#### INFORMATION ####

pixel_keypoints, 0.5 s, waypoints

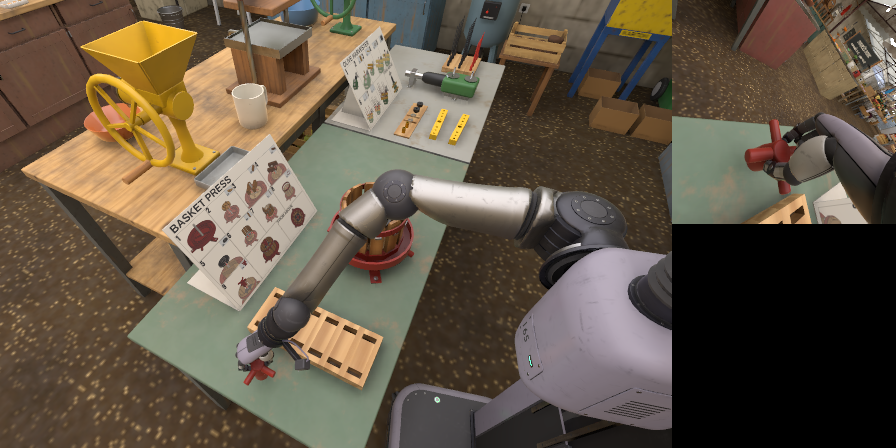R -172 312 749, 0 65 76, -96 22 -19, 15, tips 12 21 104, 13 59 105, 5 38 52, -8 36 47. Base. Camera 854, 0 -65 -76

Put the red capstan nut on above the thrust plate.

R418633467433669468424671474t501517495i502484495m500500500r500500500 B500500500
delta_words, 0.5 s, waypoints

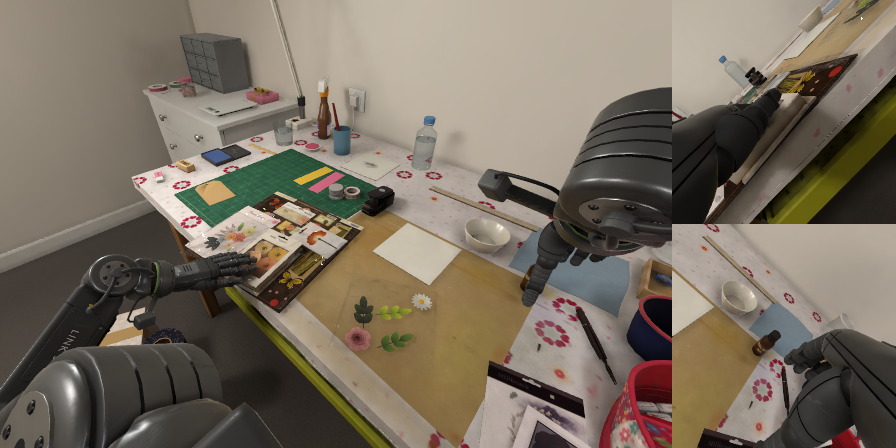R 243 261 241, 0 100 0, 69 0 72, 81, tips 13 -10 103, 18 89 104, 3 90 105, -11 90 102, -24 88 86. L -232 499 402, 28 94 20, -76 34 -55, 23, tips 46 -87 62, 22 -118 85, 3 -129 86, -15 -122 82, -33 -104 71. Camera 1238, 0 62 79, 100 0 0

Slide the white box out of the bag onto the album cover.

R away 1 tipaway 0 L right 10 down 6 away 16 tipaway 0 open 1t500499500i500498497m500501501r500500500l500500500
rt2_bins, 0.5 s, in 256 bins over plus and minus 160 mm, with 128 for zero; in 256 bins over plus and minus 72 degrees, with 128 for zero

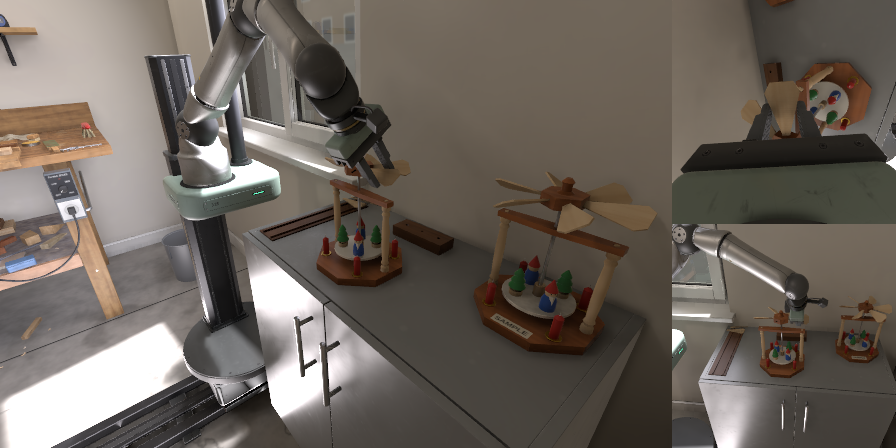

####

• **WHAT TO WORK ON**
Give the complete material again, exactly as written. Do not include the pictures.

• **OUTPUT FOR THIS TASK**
pixel_keypoints, 0.5 s, waypoints

R -172 312 749, 0 65 76, -96 22 -19, 15, tips 12 21 104, 13 59 105, 5 38 52, -8 36 47. Base. Camera 854, 0 -65 -76

Put the red capstan nut on above the thrust plate.

R418633467433669468424671474t501517495i502484495m500500500r500500500 B500500500
delta_words, 0.5 s, waypoints

R 243 261 241, 0 100 0, 69 0 72, 81, tips 13 -10 103, 18 89 104, 3 90 105, -11 90 102, -24 88 86. L -232 499 402, 28 94 20, -76 34 -55, 23, tips 46 -87 62, 22 -118 85, 3 -129 86, -15 -122 82, -33 -104 71. Camera 1238, 0 62 79, 100 0 0

Slide the white box out of the bag onto the album cover.

R away 1 tipaway 0 L right 10 down 6 away 16 tipaway 0 open 1t500499500i500498497m500501501r500500500l500500500
rt2_bins, 0.5 s, in 256 bins over plus and minus 160 mm, with 128 for zero; in 256 bins over plus and minus 72 degrees, with 128 for zero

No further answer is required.